On Art and Writing

Plato

The Norton Anthology of Theory and Criticism

2014-09-01

Republic, Ion, Phaedrus

From the commentary:

The myth of the divided line, Plato’s hierarchy of the physical and mental universe:

				|
MODES OF BEING		|	MODES OF MENTAL ACTIVITY ________________________________________________________________________
				|
     Ideas			|		  Knowing
  Mathematical Forms 	|	       Understanding —-----------------------------------------------------------------------			
Material Things		|		  Opinion
    Images			|		Conjecture
				|

“The first horizontal line separates the eternal world of true Being from the world of Becoming, the material things that are begotten, born, and die. The vertical line separates modes of existence from from the modes of thought appropriate to them.”

“The poets may stay as servants of the state if they teach piety and virtue, but the pleasures of art are condemned as inherently corrupting to citizens and guardians alike.”

From the text:

“all poetical imitations are ruinous to the understanding of the hearers, and that the knowledge of their true nature is the only antidote to them.”

“The poet is like a painter who, as we have already observed, will make a likeness of a cobbler though he understands nothing of cobbling; and his picture is good enough for those who know no more than he does, and judge only by colours and figures.”

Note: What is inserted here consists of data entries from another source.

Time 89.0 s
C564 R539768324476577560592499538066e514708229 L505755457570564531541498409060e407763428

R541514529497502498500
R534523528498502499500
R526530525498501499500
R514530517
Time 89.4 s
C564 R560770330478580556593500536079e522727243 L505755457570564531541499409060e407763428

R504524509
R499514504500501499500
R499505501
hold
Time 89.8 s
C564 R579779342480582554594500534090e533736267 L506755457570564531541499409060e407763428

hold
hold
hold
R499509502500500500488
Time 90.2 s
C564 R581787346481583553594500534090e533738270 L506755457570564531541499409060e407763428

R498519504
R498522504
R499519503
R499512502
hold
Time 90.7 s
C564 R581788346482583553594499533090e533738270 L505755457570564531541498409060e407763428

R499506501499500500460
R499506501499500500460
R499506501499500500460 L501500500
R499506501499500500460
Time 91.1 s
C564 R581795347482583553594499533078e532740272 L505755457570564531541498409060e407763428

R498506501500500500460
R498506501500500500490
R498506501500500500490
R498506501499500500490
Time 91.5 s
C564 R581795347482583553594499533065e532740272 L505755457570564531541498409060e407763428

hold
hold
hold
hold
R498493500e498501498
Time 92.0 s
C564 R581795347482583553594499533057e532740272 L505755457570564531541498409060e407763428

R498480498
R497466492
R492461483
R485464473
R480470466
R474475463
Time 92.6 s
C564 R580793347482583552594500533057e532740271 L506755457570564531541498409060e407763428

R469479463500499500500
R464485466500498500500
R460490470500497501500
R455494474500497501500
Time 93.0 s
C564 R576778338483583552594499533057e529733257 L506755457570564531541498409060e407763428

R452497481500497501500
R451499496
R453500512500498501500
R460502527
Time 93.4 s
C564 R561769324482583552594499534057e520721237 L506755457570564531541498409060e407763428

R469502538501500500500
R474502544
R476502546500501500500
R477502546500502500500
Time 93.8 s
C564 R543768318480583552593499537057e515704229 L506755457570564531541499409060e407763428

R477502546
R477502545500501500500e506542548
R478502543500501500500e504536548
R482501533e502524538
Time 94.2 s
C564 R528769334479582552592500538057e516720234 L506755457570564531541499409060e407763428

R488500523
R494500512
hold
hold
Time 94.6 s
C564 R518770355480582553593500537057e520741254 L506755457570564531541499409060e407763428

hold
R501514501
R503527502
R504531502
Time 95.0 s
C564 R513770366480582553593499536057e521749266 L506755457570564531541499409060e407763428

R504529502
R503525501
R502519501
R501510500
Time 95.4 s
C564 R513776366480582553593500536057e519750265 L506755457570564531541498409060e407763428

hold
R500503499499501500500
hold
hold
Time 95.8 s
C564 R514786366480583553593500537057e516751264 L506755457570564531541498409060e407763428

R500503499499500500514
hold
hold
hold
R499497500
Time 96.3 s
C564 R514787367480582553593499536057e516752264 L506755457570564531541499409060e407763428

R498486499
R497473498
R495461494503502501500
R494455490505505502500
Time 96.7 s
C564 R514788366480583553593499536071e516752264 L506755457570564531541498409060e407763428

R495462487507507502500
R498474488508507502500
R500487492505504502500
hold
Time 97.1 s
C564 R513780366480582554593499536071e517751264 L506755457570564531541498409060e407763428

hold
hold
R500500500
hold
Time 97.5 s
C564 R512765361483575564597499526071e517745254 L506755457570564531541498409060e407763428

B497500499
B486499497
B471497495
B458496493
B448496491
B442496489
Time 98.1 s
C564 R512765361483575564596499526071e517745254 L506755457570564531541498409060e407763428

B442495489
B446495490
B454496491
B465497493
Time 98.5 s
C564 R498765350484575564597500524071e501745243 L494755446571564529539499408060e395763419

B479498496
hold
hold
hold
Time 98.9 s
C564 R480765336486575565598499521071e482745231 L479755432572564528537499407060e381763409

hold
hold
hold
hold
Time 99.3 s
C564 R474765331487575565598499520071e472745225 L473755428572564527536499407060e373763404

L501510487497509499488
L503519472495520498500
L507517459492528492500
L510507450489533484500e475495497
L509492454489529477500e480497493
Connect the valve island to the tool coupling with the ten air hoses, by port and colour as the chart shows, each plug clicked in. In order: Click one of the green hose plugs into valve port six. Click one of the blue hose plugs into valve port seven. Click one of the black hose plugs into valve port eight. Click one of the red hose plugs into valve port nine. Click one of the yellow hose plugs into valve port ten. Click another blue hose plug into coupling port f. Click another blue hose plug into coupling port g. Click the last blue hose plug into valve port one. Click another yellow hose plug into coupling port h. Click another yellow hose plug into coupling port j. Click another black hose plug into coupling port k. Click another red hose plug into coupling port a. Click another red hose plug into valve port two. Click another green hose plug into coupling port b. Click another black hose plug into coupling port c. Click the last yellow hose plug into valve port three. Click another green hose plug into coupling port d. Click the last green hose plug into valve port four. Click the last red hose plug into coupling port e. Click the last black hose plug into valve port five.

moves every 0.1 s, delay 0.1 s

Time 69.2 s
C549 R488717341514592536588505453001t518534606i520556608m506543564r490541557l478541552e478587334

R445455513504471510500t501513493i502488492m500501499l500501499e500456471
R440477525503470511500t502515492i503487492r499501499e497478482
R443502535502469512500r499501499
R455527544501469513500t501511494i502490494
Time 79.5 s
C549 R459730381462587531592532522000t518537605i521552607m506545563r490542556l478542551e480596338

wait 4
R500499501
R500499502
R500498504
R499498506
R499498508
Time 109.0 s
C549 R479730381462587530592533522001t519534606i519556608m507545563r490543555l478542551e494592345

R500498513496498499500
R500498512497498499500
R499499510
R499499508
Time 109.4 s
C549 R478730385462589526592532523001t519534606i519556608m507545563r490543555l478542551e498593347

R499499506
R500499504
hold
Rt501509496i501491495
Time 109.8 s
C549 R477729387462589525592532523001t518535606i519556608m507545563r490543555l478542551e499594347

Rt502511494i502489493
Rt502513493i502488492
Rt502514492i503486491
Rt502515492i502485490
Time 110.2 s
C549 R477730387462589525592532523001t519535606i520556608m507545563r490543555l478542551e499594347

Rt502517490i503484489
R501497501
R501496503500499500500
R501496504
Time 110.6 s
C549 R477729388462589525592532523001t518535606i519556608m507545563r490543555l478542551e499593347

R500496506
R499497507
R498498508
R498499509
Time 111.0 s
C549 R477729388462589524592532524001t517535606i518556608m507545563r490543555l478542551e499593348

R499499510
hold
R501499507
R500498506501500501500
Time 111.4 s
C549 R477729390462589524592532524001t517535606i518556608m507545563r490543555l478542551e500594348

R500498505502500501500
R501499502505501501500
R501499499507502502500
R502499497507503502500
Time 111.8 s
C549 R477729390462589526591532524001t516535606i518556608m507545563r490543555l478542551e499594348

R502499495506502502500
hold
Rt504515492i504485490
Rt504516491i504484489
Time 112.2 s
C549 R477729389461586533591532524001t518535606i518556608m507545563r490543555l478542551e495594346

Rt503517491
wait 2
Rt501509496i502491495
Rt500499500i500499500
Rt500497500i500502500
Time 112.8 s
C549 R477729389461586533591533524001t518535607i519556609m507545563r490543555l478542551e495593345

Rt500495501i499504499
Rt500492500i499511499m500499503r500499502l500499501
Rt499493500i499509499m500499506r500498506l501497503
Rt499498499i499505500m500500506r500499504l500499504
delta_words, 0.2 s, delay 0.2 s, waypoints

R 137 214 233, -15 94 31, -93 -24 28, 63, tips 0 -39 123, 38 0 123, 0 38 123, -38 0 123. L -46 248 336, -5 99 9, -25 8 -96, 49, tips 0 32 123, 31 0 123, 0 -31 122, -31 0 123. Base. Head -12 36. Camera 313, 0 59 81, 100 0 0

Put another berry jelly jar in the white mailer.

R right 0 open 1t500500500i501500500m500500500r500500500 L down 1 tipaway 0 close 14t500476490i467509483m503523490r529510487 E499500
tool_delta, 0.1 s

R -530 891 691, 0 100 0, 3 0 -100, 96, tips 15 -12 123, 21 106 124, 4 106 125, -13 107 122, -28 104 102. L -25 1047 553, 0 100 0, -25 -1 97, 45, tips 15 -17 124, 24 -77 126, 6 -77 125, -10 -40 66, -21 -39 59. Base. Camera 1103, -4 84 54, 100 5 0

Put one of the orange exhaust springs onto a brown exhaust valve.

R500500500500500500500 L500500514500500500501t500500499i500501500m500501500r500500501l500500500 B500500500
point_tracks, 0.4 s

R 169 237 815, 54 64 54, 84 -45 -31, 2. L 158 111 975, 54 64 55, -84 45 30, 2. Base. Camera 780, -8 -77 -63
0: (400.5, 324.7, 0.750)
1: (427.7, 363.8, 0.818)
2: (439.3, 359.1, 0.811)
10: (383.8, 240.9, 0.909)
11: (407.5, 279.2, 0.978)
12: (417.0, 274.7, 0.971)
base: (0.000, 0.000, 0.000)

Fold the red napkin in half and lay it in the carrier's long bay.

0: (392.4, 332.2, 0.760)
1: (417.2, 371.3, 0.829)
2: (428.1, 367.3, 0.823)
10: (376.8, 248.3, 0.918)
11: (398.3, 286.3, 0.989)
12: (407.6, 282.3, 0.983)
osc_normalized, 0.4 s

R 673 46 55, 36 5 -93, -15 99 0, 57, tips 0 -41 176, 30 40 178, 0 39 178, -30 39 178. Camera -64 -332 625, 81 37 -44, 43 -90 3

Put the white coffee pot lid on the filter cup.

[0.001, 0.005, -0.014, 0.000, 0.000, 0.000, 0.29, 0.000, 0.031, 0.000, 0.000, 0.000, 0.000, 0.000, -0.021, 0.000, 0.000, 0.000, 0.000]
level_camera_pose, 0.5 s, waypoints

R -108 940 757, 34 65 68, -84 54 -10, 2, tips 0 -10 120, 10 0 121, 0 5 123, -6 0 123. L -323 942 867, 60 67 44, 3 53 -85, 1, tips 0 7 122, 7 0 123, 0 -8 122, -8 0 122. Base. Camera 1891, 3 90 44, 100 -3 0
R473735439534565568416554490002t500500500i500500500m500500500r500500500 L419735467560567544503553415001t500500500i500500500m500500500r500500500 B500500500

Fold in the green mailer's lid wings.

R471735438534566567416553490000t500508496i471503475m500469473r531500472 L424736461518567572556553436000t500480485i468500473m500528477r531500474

“there are three arts which are concerned with all things: one which uses, another which makes, a third which imitates them […] the user of them must have the greatest experience of them, and he must indicate to the maker the good or bad qualities which develop themselves in use”

“The imitative art is an inferior who marries an inferior, and has inferior offspring.”

“poetry feeds and waters the passions instead of drying them up; she lets them rule, although they ought to be controlled, if mankind are ever to increase in happiness and virtue.”

Ion

From the text:

“for not by art does the poet sing, but by power divine.”

“God takes away the minds of poets, and uses them as his ministers, as he also uses diviners and holy prophets, in order that we who hear them may know them to be speaking not of themselveswho utter these priceless words in a state of unconsciousness, but that God himself is the speaker, and that through them he is conversing with us.”

Phaedrus

From the commentary:

“while written discourse can be flashy and impressive, the way to search for the deepest truths is through oral discourse between people who care about each other.”

From the text:

“Thamus replied: O most ingenious Theuth, the parent or inventor of an art is not always the best judge of the utility or inutility of his own inventions to the users of them.”

[Like the three tiers from Republic, the user, the maker, the imitator.]

“The specific which you have discovered is an aid not to memory, but to reminiscence, and you give your disciples not truth, but only the semblance of truth; they will be hearers of many things and will have learned nothing; they will appear to be omniscient and will generally know nothing; they will be tiresome company, having the show of wisdom without the reality.”

“Until a man knows the truth of the several particulars of which he is writing or speaking, and is able to define them as they are, and having defined them again to divide them until they can be no longer divided, and until in like manner he is able to discern the nature of the soul, and discover the different modes of discourse which are adapted to different natures, and to arrange and dispose them in such a way that the simple form of speech may be addressed to the simpler nature, and the complex and composite to the more complex nature-until he has accomplished all this, he will be unable to handle arguments according to rules of art, as far as their nature allows them to be subjected to art, either for the purpose of teaching or persuading;—such is the view which is implied in the whole preceding argument.”

“Wise, I may not call them; for that is a great name which belongs to God alone,—lovers of wisdom or philosophers is their modest and befitting title.”